Domingos, Tadeu e João mostram-se irredutíveis na defesa de hierarquias e convicções
(familiares e sociais); Baltasar mostra-se irredutível no seu projeto de tornar Teresa sua
esposa, ainda que à revelia; e Simão mostra-se irredutível na aceitação de sua pena,
recusando atenuação. Se pretendemos entender melhor o funcionamento dos caracteres
sociais masculinos imbuídos neste romance, e que podem ser reflexos dos sujeitos homens de
um tempo e espaço sociais específicos, este é um ponto salutar de investigação. O romance
nos demonstra de forma indireta, ou seja, a partir das escolhas textuais do autor, que o
homem português do século XIX é inflexível e aferrado às suas ideias e condutas,
transtornando, destarte, todos ao seu redor.
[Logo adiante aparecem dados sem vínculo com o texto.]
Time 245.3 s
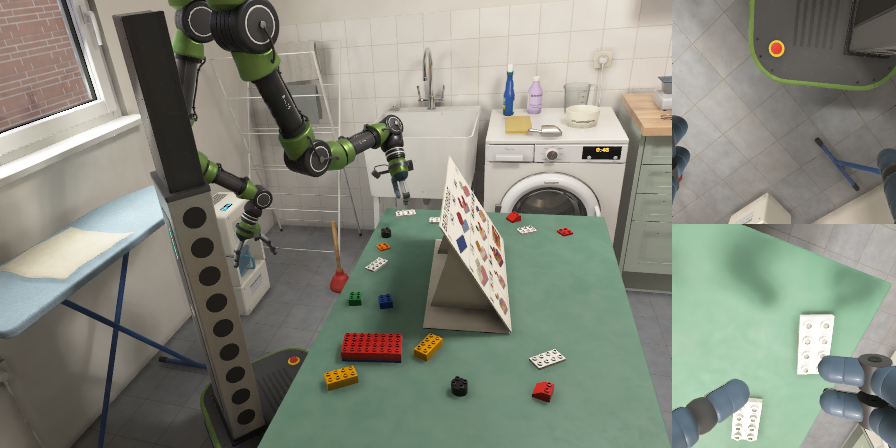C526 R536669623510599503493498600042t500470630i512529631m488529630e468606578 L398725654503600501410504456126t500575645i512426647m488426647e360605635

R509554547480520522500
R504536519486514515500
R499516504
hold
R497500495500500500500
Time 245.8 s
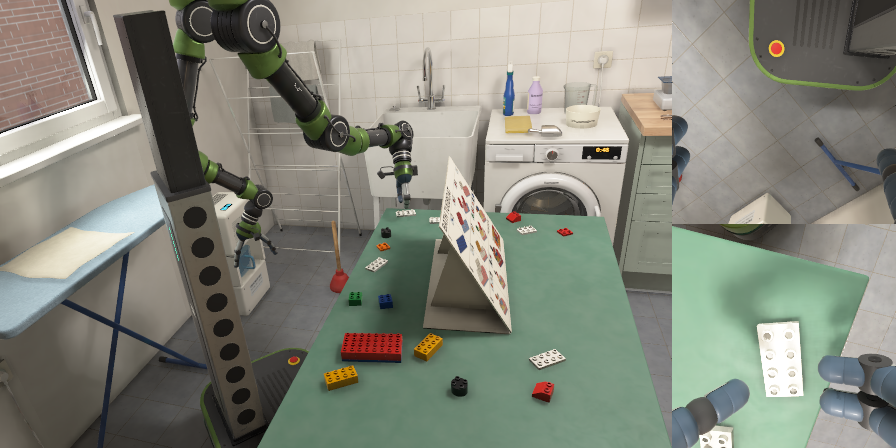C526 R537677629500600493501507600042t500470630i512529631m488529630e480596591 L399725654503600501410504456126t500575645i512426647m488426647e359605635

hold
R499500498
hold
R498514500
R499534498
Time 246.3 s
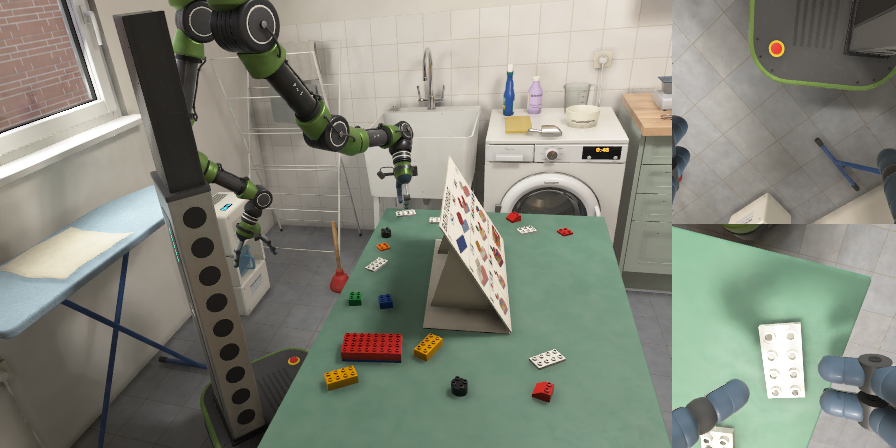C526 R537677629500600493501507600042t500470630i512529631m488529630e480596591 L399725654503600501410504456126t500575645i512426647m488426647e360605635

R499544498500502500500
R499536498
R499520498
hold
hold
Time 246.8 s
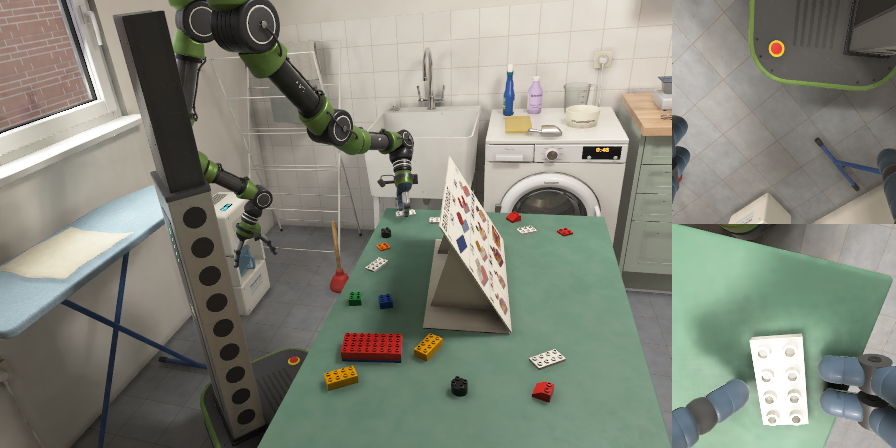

Este ensaio pretende-se introdutório, com a demanda singela de apresentar um olhar
mais atencioso sobre uma temática inerente à obra. Outros aspectos podem ser intercruzados
para criar novos pontos interessantes na depreensão desse modo de ser masculino como, por
exemplo: de que forma tais características estão ligadas às classes sociais (no caso de João,
que mantém uma relação familiar mais orgânica em oposição àquelas de famílias mais
abastadas); de que forma a honra masculina é entendida e em que é fundamentada (por
exemplo, em princípios religiosos, econômicos, ideológicos, etc.); a questão do antagonismo
entre o agir impulsivamente (masculino) e a ponderação (marcadamente feminina); a
configuração das famílias e que influência ela exerce sobre a atitude dos homens, entre
outros.
Referências

BRANCO, Camilo Castelo. Amor de perdição. Porto: Porto Editora, 2011.


CALVINO, Italo. Por que ler os clássicos. São Paulo: Companhia de Bolso, 2007.